I keep trying to stay positive and tell myself I am young so I can fight this, but am still coming to terms with it. I just can’t believe it is happening to me, I have too many things to experience in life.
All my best wishes for appointment with the oncologist, I have my next CT etc on Wednesday and completely share your view that the waiting around is the worst part.
Hi Terri, that is great news , all my best wishes for the recovery! I was out of bed on day 2, and out of hospital on day 9.
Back pain was the reason why I went to see my doctor in September 08, leading to the diagnosis of cc. I still suffer from pain and have had difficulty controlling it. I have been prescribed Oxycodon, I am now taking 40mg/day which seems to be working well.
I have trouble sleeping at the moment and have Oramorph to take if needed during the night. I am currently undergoing chemo, have been since early December (Gemcitabine) and had Cisplatin added for the first time last week. The chemo could be the reason for the back pain, I hadn’t thought about it before to be honest.
Hi everyone, once again thank you for all your response, suggestions and support. I am struggling to cope with the news at the moment but have a strong family and friends to help me.
I have a CT scan on Wednesday which will show the spread of the disease and determine the extent of it. And then where we go from there who knows.
Thank you for all your kind words of support. I am going to get in touch with one of the other specialists for a second opinion on my condition. I am off today for my first chemo session with cisplatin added to the gemzar, so fingers crossed I will feel ok.
Many thanks again, I am eternally grateful.
I too am recovering from my resection, approx 4 months since the operation now. I have been having problems with my back, and this has caused me problems with sleep, which is the main issue I have.
I initially began to recover very quickly and was up and running during the Christmas time managing to go out and enjoy myself. But since then I seem to have gone downhill, this may be due to the effects of my chemotherapy regime. I struggle to get out of the house at the moment for any period of time, making me feel cooped up and frustrated. I am trying to talk to people about it but am a very private person and keep a lot to myself, which I am trying to rectify. I just feel I don’t want to burden other people with my problems.
I agree that is the not knowing which is the worst part, every new pain seems to fill me with dread that the cancer is returning and things are going downhill.
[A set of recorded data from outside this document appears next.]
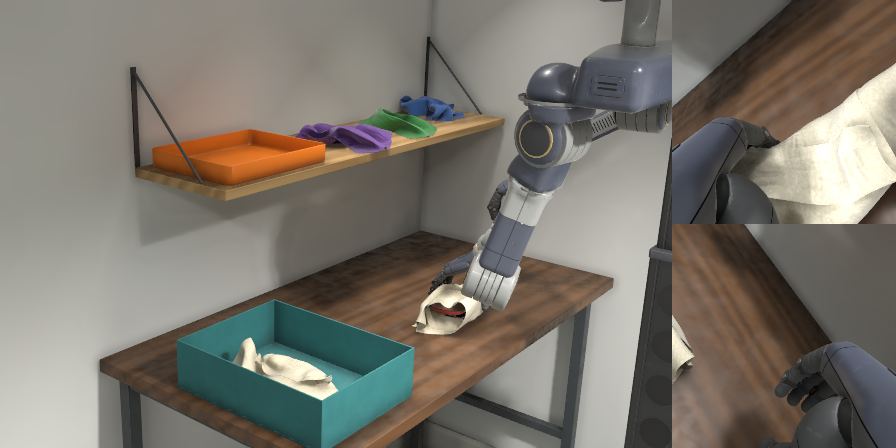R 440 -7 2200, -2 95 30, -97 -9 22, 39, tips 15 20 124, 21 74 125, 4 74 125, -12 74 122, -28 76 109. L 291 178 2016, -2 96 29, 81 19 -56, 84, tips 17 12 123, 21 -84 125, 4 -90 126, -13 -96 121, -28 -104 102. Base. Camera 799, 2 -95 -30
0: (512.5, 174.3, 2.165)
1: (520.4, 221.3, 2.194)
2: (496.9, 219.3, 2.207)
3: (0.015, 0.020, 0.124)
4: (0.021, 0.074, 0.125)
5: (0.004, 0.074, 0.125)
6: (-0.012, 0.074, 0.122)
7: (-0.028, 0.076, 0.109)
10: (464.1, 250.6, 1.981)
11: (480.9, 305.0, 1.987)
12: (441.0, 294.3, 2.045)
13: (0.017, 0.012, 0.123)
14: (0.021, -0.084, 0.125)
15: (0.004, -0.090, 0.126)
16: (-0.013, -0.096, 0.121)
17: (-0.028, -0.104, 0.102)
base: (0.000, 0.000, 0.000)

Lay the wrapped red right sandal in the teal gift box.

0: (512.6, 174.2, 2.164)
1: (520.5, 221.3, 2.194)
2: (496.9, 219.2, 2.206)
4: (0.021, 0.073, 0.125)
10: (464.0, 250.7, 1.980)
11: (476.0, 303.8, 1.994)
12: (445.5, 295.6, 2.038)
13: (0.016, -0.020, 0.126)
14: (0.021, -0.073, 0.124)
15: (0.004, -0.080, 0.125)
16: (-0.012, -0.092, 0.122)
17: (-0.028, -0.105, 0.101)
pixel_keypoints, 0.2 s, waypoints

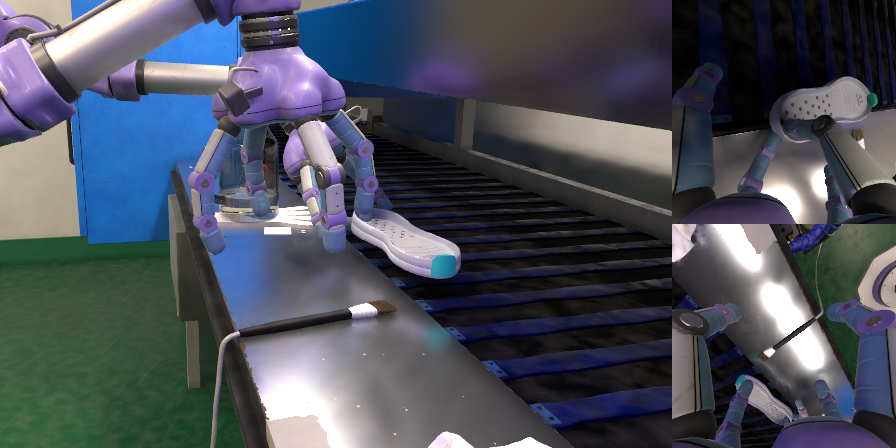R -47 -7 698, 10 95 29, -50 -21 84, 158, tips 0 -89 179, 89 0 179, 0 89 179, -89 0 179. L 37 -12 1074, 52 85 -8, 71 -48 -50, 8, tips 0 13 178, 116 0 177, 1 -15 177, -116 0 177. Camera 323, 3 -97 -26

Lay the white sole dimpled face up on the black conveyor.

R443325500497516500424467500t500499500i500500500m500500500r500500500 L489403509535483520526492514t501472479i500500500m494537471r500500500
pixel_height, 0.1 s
I am 26, so also young to have been diagnosed.
I underwent a resection in October 2008. I can say that I did not have any major issues with my recovery (with reagrds to my liver) following it. My resection removed all the tumour in my liver, three lymph nodes below the liver and bile duct, which the surgeons were not expecting, thus the operation took nine hours rather than the four expected.
My main issues were with the drains which I had in each side. Whilst the drains were still inside my body they were not filling with liquid but as soon as I had them removed a lot of liquid seeped and I had bags over them for a couple of weeks.
For recovery just eat as soon as you are allowed, my appetite returned quickly and was back on a full diet only a few days after surgery, which I was not expecting.
My abdomen muscles still haven’t recovered totally, they are still feeling tight but this is to be expected less than three months after surgery I guess? How long did you take to recover?
I wish you all the very best for the surgery and the future.